Month seven has made me constipated, and the only people in the world who know are my husband and James Devlin. I am not, generally, a poo-talking sort of woman. But there was never a version of this pregnancy where I didn’t tell James every movement, every phase, every symptom.

Shandon Street is historically a poor part of Cork city, but is strangely picturesque. It’s full of old houses, but also modern riffs on ancient architecture. A pantheon-shaped theatre; an old market hall known simply as the Butter Exchange; a church with real bells and a big fish on the steeple.

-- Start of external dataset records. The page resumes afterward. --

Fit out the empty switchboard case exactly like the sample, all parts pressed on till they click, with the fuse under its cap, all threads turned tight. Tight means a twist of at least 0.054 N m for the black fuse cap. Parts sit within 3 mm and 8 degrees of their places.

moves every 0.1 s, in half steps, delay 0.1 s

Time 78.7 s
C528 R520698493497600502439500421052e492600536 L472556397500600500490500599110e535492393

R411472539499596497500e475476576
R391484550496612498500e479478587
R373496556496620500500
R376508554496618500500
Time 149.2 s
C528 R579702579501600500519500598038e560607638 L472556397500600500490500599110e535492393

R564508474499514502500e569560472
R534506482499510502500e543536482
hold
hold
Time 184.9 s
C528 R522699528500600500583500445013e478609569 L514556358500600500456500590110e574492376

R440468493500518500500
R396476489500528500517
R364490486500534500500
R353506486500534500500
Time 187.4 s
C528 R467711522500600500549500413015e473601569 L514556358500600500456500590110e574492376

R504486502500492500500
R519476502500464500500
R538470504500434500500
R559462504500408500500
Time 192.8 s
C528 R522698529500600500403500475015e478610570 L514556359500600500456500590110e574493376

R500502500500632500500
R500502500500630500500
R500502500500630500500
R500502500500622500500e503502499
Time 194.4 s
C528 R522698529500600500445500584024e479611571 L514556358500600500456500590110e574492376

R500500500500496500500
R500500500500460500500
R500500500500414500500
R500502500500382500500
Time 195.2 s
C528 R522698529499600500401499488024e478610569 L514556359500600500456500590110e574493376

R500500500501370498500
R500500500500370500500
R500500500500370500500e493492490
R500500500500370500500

The house itself was a cottage, built to house the tubercular families of the 1930s, and the only bathroom was downstairs, through the kitchen. There were two boxy bedrooms upstairs, each big enough for a queen-sized bed, a pine wardrobe and a chest of drawers. In my head, there was no “better room.” James, however, had lived in more places—fifteen homes by that time, and he was only twenty-two—and knew how to take an instant inventory. He saw things I didn’t, like where was bound to get the best of the morning sunlight and which had a window too close to the head of the bed.

“Do you want the room nearest the stairs?” he asked, in a way that made it seem like the stairs room was the best room and he was being chivalrous in offering it to me.

“Sure,” I said, and tossed a black bin bag full of clothes on the bed, where it exploded like an overcooked dumpling.